The retail is created by huge prefabricated pods. When the customer enters, the retail space reflects the logo, store and product. With the tenants’ credit cards, the retailers receive a [punching] card card and sign the magnetic strip. This allows them to then associate their branding with the product or the logo or the logo or the branding.

Rooms that move by mobile air-flooring

The floors for the executive floors move by mobile air-flooring. When I learned about the new phenomenon of the mobile floors, I thought it could be a nice technological solution for the people who work in the building. At the same time, I was happy to show how accessible design is for different social groups.

Photograph: Cho Sang-won/Panos Pictures

Tenants of the other floors in the building come in and out by the escalators that we installed. There are two types of escalators. One escalator is that you walk on, and is entirely free, and you take a small step on the steps. The other escalator we installed is like the elevators: the elevator buttons are superimposed in a doorway and your move is mapped to a step on the escalator.

The promenade

The promenade is very different from what we expected. We had to sacrifice many important features in order to make the building comfortable for people.

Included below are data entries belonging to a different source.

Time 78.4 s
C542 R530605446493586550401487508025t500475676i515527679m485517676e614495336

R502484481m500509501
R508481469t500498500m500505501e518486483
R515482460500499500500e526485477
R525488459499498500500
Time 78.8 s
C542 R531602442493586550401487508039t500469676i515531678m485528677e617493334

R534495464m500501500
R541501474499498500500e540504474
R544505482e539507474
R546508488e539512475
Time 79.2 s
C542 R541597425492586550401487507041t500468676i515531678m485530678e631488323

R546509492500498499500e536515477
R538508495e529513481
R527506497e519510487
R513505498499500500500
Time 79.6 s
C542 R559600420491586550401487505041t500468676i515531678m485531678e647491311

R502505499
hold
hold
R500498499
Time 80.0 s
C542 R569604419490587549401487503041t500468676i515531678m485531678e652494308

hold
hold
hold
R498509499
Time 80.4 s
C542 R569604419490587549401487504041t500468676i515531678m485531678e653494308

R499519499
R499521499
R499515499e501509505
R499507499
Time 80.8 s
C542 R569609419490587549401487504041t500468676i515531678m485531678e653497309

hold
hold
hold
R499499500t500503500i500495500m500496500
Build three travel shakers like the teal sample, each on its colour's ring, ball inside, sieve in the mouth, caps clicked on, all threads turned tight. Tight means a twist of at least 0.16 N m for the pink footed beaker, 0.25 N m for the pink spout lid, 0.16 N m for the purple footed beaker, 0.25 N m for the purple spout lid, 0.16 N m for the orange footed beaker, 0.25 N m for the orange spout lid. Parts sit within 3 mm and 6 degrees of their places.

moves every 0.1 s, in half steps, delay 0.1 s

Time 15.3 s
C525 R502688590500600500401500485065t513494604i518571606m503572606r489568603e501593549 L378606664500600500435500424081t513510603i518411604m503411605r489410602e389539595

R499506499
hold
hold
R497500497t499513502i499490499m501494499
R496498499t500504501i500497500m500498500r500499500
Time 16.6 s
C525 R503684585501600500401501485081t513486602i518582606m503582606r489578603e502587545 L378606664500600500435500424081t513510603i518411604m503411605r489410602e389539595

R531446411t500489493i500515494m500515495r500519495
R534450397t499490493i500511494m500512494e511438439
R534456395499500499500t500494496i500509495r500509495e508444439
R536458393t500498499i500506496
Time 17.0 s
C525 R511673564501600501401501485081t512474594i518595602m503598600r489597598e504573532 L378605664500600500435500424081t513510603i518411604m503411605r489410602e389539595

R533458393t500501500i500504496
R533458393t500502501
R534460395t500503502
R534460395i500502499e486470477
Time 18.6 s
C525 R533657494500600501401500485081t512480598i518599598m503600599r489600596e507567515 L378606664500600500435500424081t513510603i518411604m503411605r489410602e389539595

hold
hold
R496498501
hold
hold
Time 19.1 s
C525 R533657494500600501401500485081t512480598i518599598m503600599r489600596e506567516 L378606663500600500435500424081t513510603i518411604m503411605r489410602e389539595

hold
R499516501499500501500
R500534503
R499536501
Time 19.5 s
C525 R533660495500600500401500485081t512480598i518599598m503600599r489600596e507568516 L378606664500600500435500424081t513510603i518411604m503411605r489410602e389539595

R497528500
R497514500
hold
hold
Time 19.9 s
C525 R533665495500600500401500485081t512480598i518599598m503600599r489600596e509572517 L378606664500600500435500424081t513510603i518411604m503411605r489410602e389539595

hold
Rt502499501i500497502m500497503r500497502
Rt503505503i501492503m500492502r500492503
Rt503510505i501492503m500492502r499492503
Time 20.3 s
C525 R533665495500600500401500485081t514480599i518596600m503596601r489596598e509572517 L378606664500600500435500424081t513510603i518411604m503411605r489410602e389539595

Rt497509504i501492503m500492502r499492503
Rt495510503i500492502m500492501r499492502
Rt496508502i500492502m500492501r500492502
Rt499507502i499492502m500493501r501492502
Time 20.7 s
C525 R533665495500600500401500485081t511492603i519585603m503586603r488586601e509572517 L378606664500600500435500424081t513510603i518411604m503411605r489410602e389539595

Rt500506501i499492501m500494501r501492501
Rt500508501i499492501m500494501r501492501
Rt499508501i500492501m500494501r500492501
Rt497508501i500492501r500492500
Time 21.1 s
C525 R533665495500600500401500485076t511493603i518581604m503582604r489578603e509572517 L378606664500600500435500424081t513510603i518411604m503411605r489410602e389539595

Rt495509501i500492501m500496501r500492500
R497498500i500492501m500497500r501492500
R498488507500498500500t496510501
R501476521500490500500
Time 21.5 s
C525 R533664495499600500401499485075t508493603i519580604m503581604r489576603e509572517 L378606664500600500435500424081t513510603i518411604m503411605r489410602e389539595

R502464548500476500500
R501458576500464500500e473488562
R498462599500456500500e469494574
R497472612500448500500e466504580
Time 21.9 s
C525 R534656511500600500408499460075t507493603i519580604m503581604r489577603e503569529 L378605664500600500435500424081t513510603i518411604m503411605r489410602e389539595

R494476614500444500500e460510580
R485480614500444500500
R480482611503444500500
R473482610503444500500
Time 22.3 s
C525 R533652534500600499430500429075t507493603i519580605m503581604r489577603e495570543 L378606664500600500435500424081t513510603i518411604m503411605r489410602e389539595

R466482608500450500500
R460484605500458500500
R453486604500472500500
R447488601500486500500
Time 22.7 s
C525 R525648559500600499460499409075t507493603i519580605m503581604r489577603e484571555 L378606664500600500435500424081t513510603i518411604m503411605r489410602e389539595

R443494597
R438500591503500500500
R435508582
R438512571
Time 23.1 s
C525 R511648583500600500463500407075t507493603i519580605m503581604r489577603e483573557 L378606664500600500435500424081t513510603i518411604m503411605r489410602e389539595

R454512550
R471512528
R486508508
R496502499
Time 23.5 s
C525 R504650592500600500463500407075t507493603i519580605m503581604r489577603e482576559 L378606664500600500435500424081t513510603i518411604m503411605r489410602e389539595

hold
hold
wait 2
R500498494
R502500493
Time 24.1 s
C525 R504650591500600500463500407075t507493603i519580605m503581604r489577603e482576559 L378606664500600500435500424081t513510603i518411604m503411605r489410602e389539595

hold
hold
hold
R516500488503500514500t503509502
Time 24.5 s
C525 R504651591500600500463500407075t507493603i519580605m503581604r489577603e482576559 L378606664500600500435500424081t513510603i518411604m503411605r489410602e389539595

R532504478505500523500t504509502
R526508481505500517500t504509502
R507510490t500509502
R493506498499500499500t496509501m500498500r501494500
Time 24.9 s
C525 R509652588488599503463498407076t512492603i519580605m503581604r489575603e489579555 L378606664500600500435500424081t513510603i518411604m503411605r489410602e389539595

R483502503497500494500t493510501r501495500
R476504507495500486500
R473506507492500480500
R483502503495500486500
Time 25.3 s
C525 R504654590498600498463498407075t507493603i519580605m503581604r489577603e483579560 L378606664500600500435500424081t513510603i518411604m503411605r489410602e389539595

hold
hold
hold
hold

When we thought we would have staff cars in there, we found out that the government wouldn’t allow for taxis to bring their cars there. Also, the government doesn’t allow a lot of trees to grow within a transport hub, so we had to find other ways to connect to the public spaces. We had to offer certain features that are not accessible to people with disabilities or the elderly.

We felt that it was important to make the ordinary interesting – to provide aesthetic steps to make people feel that the city is alive and a part of their daily lives.

In the future, we expect that with this kind of new technology we will be able to make buildings out of recyclable materials and what would otherwise be thrown away. By design, [it] is possible to cover our cities with materials that we would take out and throw away. We have been able to make every government department collect used materials.